What is the consequence of commodifying experiences?
Airbnb, gaming, escape rooms, major sporting events: contemporary capitalism no longer demands we merely consume things, but that we buy experiences. This book is concerned with the social, cultural and personal implications of this shift.
The technologically-driven world we live in is no closer to securing the utopian ideal of a leisure society. Instead, the pursuit of leisure is often an attempt to escape our everyday existence. Exploring examples including sport, architecture, travel and social media, Steven Miles investigates how consumer culture has colonised 'experiences', revealing the ideological and psycho-social tensions at the heart of the 'experience society'.
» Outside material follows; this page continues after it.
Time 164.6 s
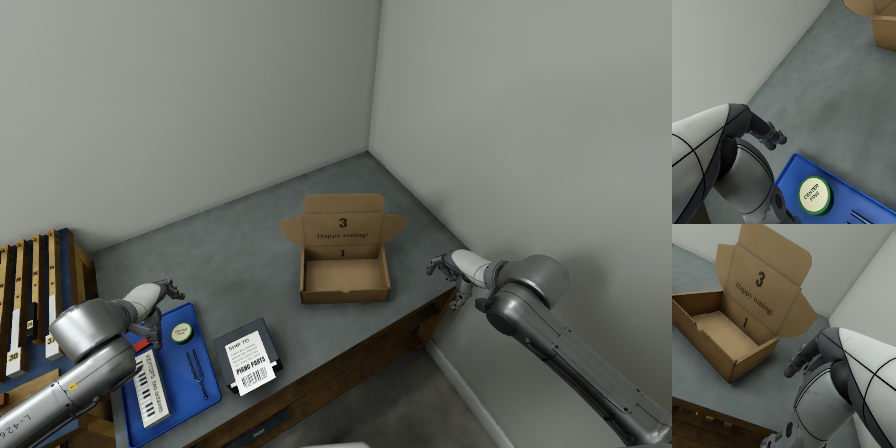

This first critical analysis of the experience economy sheds light on capitalism's ever more sophisticated infiltration of the everyday.
What People Are Saying
“Well written and extensively researched, this book is a must read for anyone seeking to understand the nature of consumption and experience in contemporary society.” Garry Crawford, co-author of Video Games as Culture
“An enlightening grand tour of the neoliberal experience economy. Probing beneath the ideological rhetoric of self-expressive consumer choices, Miles reveals how the psycho-social effects of the experience economy are governed by new forms of capitalist influence.” Professor Craig Thompson, the James R. McManus-Bascom Professor in Marketing and the Gilbert and Helen Churchill Professor in the Marketing Department of the Wisconsin School of Business
“Takes us on a powerful analytic journey that exposes the underpinning ideological processes that define who and what we are as citizens of a society driven by consumerism.” Pauline Maclaran, Professor of Marketing & Consumer Research in the School of Management at Royal Holloway
About the Author
Steven Miles is Professor in Sociology at Manchester Metropolitan University. He is the author of five single authored books including Consumerism as a Way of Life (Sage, 1998) Spaces for Consumption (Sage, 2004) and Retail and the Artifice of Social Change (Routledge, 2016). He is Editor-in-Chief of the Journal of Consumer Culture.